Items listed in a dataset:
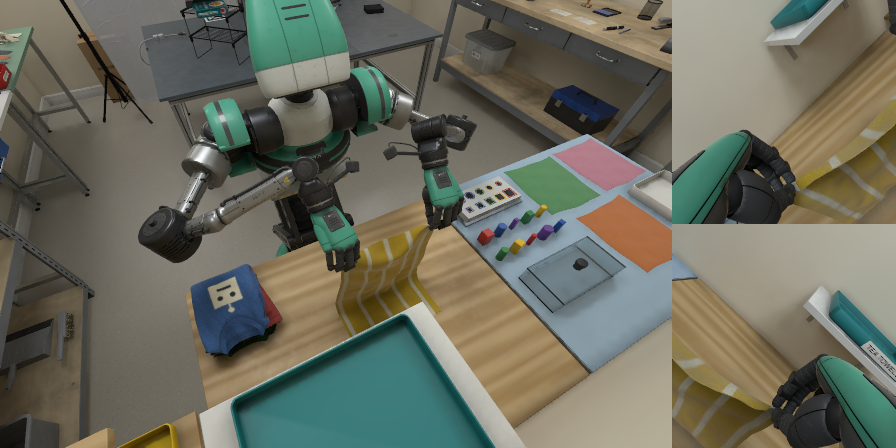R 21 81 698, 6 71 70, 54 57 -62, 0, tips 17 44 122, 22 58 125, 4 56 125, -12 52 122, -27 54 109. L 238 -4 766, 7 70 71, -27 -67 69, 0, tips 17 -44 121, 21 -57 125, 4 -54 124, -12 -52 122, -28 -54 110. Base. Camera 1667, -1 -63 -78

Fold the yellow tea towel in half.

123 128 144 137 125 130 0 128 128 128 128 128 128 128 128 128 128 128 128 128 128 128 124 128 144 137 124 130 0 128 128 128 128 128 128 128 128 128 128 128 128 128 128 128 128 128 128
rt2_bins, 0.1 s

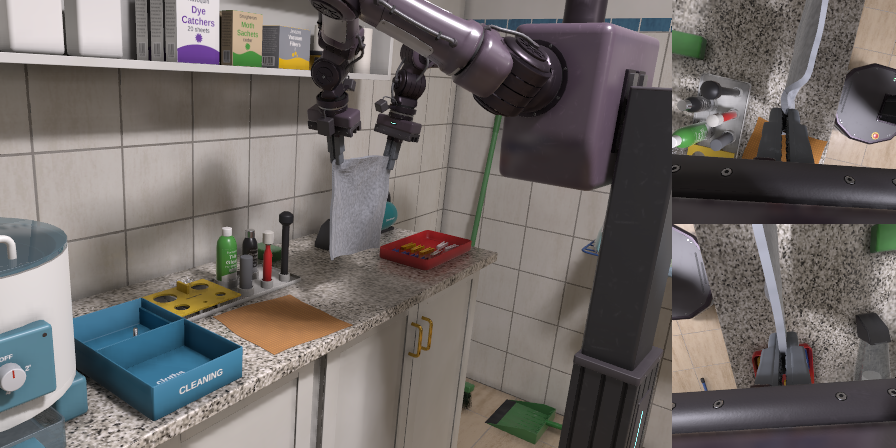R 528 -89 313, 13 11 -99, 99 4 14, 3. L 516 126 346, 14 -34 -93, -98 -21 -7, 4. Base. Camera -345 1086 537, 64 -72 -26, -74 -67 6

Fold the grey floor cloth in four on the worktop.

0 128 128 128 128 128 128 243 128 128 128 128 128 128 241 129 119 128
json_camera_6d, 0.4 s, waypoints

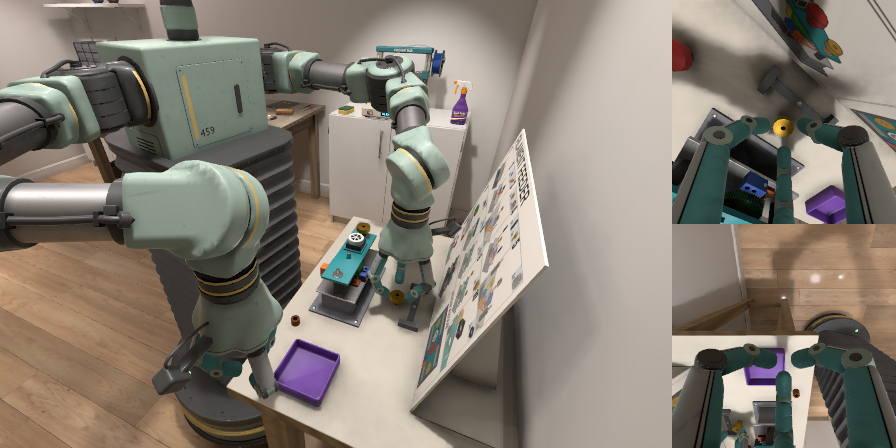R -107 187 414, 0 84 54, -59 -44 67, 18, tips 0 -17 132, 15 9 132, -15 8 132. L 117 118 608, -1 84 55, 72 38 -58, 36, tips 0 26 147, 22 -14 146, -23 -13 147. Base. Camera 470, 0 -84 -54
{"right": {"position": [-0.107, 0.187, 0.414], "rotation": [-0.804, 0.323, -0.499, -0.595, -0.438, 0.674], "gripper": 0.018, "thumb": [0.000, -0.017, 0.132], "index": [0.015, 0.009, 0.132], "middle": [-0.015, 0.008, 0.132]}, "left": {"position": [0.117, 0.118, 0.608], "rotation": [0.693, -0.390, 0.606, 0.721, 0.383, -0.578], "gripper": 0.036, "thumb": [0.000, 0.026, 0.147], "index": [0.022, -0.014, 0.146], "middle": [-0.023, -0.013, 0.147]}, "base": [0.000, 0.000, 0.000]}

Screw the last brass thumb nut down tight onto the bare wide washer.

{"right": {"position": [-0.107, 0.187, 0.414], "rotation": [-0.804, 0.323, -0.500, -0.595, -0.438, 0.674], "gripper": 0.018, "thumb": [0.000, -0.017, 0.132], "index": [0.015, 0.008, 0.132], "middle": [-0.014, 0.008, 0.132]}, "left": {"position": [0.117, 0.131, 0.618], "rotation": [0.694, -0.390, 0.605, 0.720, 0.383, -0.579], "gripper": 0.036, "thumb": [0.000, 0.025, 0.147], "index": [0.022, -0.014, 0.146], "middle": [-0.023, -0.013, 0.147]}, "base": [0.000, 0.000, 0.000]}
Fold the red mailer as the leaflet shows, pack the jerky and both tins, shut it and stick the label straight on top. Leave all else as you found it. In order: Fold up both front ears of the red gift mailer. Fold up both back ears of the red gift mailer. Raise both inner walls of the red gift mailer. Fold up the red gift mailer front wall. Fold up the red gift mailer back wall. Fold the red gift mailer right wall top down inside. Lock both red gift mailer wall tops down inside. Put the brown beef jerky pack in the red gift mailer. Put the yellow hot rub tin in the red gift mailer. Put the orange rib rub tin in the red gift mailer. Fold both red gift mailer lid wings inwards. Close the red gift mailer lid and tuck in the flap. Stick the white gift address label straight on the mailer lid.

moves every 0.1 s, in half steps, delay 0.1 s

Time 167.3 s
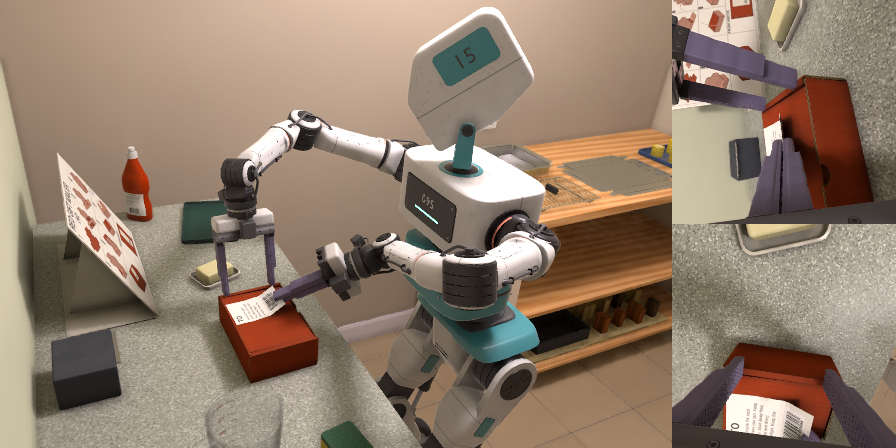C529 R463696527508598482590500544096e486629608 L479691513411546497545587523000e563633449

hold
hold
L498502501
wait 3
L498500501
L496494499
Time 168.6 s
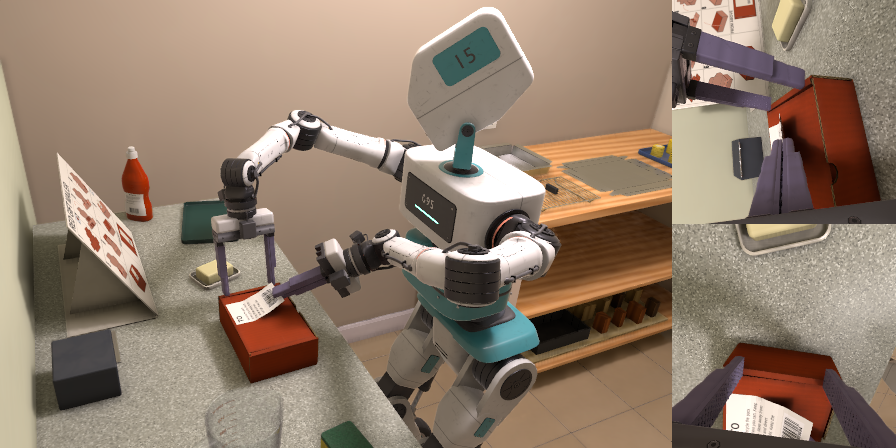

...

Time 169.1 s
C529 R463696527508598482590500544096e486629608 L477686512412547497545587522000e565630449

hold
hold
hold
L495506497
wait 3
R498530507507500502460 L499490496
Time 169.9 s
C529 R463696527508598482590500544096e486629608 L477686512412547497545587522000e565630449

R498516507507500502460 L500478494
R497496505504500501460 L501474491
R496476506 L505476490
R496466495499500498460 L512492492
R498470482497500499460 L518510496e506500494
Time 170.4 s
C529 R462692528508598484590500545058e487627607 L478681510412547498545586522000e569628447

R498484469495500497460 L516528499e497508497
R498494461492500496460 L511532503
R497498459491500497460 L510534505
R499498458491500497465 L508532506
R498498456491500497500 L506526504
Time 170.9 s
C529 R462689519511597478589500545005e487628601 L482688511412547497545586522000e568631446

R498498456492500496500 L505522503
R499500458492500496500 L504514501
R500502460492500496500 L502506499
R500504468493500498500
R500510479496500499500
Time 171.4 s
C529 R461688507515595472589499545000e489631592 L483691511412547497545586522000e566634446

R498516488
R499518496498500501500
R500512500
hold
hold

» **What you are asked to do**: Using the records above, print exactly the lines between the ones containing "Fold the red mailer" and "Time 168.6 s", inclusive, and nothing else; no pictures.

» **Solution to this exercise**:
Fold the red mailer as the leaflet shows, pack the jerky and both tins, shut it and stick the label straight on top. Leave all else as you found it. In order: Fold up both front ears of the red gift mailer. Fold up both back ears of the red gift mailer. Raise both inner walls of the red gift mailer. Fold up the red gift mailer front wall. Fold up the red gift mailer back wall. Fold the red gift mailer right wall top down inside. Lock both red gift mailer wall tops down inside. Put the brown beef jerky pack in the red gift mailer. Put the yellow hot rub tin in the red gift mailer. Put the orange rib rub tin in the red gift mailer. Fold both red gift mailer lid wings inwards. Close the red gift mailer lid and tuck in the flap. Stick the white gift address label straight on the mailer lid.

moves every 0.1 s, in half steps, delay 0.1 s

Time 167.3 s
C529 R463696527508598482590500544096e486629608 L479691513411546497545587523000e563633449

hold
hold
L498502501
wait 3
L498500501
L496494499
Time 168.6 s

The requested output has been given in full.